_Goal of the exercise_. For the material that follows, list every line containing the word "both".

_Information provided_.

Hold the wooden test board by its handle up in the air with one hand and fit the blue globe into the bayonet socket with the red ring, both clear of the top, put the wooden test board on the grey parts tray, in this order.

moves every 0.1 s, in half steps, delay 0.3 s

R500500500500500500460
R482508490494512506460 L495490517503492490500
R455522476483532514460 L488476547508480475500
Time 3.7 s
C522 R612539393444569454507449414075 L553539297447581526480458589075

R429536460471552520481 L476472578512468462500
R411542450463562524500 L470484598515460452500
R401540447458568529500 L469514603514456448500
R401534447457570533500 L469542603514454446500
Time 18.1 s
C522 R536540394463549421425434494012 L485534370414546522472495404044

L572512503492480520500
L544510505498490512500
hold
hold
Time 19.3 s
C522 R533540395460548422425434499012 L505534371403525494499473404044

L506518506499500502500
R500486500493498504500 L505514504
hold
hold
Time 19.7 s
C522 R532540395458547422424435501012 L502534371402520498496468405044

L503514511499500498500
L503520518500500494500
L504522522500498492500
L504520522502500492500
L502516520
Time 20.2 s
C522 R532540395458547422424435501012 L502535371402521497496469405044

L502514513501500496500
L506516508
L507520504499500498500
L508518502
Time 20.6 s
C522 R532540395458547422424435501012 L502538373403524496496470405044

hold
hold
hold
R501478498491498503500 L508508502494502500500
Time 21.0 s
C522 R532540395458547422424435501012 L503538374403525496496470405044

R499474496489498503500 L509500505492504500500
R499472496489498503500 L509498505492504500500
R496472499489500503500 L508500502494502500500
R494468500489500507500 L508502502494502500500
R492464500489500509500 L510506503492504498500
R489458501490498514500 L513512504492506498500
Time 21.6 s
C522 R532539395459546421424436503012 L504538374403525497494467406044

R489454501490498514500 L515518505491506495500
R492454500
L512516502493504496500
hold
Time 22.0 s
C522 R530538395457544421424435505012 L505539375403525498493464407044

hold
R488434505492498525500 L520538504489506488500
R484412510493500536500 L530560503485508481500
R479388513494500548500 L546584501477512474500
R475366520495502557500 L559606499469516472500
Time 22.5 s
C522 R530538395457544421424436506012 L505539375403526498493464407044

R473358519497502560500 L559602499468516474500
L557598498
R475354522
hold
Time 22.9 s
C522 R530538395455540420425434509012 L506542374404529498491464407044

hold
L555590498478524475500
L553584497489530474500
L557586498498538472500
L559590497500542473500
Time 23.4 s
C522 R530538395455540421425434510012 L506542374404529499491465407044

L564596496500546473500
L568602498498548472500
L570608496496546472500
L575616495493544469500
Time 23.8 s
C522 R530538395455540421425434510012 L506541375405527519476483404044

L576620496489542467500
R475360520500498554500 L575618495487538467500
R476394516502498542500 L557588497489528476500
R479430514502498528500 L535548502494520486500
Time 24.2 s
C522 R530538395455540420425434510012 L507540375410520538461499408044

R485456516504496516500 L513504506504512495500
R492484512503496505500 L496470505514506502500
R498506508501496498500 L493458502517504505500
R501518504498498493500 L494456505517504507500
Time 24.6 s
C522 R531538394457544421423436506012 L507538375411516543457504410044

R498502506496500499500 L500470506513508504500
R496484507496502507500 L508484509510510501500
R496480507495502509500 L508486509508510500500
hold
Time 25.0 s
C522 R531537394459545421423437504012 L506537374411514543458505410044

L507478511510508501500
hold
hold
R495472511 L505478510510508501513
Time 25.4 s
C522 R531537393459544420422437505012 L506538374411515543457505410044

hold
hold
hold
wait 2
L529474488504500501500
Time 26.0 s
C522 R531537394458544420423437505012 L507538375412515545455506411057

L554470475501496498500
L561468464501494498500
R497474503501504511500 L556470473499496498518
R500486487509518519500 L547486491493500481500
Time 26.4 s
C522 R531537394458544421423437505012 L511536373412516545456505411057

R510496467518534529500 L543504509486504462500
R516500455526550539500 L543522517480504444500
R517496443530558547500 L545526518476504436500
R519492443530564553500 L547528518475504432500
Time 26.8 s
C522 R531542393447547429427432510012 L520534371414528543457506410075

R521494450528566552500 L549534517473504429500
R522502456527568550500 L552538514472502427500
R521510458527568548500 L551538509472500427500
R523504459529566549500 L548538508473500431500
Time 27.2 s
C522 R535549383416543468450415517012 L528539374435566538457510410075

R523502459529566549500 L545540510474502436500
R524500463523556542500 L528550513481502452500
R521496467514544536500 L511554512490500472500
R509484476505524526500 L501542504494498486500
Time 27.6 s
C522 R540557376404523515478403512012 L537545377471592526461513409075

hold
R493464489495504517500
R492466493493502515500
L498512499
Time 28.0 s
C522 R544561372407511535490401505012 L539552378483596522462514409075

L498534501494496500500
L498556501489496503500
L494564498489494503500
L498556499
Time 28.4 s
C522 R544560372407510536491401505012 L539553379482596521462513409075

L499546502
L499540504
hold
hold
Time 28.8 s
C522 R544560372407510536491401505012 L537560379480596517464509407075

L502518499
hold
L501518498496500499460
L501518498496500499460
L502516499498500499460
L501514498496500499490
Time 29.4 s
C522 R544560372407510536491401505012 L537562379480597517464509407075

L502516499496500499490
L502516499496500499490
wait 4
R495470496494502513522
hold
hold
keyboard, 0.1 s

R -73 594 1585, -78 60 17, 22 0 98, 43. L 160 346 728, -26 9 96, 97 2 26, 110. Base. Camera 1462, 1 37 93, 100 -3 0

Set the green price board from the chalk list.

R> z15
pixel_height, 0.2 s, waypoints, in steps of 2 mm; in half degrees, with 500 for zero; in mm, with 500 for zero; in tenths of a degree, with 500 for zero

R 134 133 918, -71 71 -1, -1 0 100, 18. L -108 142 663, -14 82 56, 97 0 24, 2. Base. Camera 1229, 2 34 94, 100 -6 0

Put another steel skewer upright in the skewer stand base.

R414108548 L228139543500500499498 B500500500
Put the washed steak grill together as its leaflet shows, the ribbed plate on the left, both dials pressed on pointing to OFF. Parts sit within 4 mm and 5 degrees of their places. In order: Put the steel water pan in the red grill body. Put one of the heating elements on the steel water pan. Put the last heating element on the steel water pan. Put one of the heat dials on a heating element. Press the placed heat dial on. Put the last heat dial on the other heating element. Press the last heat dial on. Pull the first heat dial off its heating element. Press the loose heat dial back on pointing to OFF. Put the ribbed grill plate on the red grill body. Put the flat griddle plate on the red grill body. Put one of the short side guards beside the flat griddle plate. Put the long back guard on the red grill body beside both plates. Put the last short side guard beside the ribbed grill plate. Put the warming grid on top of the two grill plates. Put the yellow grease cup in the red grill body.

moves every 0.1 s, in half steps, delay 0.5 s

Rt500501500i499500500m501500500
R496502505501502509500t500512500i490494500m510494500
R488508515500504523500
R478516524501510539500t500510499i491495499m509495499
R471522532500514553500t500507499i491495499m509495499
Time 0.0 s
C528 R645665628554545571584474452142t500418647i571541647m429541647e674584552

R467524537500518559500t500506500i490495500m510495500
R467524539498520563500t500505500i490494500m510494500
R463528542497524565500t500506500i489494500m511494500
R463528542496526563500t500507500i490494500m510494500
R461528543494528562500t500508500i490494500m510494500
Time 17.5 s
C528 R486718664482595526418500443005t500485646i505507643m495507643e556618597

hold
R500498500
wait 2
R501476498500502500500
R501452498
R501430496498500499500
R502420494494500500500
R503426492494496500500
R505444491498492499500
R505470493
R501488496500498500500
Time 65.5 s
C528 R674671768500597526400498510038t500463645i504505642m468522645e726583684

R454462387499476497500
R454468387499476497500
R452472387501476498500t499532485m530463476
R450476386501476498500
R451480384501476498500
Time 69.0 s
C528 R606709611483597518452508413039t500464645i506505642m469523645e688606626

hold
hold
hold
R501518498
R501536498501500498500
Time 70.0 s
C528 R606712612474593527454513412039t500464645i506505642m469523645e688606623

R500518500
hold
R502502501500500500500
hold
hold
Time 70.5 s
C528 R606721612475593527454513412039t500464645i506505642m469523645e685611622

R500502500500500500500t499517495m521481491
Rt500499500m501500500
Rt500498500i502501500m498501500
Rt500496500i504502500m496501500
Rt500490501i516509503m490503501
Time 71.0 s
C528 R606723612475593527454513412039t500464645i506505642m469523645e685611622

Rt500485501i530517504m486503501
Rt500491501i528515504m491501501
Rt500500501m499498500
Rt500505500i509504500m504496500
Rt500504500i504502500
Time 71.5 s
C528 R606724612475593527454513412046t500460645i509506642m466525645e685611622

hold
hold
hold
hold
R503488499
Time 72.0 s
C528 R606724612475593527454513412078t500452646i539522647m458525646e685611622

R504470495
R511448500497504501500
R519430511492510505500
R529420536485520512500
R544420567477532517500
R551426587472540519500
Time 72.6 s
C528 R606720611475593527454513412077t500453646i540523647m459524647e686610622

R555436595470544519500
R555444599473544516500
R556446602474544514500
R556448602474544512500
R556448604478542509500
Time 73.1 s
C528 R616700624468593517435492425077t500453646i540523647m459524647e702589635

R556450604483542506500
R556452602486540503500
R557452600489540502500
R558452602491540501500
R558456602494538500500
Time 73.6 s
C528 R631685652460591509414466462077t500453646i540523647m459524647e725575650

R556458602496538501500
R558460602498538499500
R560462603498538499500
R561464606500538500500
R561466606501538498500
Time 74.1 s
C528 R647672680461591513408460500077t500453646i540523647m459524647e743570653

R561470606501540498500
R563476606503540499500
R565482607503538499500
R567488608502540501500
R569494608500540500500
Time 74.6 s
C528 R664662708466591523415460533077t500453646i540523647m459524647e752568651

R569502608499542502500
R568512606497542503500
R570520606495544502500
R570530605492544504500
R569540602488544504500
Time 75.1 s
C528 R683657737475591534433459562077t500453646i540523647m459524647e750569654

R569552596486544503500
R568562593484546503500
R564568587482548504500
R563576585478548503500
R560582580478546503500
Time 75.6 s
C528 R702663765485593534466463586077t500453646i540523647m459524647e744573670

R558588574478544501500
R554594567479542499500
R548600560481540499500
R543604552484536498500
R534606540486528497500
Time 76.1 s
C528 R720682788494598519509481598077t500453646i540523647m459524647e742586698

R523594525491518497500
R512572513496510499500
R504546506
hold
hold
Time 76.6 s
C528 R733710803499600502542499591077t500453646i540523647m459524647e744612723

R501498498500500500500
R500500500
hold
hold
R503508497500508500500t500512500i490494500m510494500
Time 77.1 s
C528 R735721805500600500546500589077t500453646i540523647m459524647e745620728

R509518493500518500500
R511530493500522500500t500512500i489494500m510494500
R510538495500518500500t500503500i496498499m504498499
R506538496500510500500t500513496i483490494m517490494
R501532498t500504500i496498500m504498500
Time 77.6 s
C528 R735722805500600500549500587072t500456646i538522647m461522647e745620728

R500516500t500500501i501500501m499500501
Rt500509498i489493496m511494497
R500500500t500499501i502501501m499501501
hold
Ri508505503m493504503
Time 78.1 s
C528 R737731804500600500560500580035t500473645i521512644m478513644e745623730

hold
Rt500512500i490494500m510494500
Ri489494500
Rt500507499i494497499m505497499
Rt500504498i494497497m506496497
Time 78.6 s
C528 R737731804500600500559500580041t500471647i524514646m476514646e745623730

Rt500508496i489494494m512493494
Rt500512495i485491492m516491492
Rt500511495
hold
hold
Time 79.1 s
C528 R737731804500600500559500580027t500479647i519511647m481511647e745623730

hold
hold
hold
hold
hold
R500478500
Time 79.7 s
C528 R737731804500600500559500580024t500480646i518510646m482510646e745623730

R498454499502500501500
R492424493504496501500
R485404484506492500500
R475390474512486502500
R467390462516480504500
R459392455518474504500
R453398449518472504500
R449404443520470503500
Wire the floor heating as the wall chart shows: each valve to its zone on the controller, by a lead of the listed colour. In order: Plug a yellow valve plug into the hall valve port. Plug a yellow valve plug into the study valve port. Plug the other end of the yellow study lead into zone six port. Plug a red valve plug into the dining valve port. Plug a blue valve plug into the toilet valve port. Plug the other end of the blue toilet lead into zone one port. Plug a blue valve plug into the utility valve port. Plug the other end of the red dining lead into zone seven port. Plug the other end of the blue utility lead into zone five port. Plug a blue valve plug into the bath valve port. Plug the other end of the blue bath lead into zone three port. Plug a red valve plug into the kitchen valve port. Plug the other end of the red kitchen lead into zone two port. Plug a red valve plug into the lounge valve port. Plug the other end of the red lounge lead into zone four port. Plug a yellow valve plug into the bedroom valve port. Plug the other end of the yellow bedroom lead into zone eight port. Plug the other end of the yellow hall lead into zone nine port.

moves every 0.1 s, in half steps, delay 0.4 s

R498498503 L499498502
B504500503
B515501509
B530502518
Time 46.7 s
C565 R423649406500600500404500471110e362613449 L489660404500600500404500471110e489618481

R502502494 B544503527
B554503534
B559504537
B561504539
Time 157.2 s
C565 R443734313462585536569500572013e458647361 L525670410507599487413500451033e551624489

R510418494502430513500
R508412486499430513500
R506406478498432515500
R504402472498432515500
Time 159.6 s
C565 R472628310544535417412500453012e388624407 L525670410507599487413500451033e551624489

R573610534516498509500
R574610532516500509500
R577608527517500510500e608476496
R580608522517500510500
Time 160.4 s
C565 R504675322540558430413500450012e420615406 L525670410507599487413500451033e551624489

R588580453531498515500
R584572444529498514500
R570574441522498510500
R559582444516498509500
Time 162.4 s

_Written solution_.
Hold the wooden test board by its handle up in the air with one hand and fit the blue globe into the bayonet socket with the red ring, both clear of the top, put the wooden test board on the grey parts tray, in this order.
Put the washed steak grill together as its leaflet shows, the ribbed plate on the left, both dials pressed on pointing to OFF. Parts sit within 4 mm and 5 degrees of their places. In order: Put the steel water pan in the red grill body. Put one of the heating elements on the steel water pan. Put the last heating element on the steel water pan. Put one of the heat dials on a heating element. Press the placed heat dial on. Put the last heat dial on the other heating element. Press the last heat dial on. Pull the first heat dial off its heating element. Press the loose heat dial back on pointing to OFF. Put the ribbed grill plate on the red grill body. Put the flat griddle plate on the red grill body. Put one of the short side guards beside the flat griddle plate. Put the long back guard on the red grill body beside both plates. Put the last short side guard beside the ribbed grill plate. Put the warming grid on top of the two grill plates. Put the yellow grease cup in the red grill body.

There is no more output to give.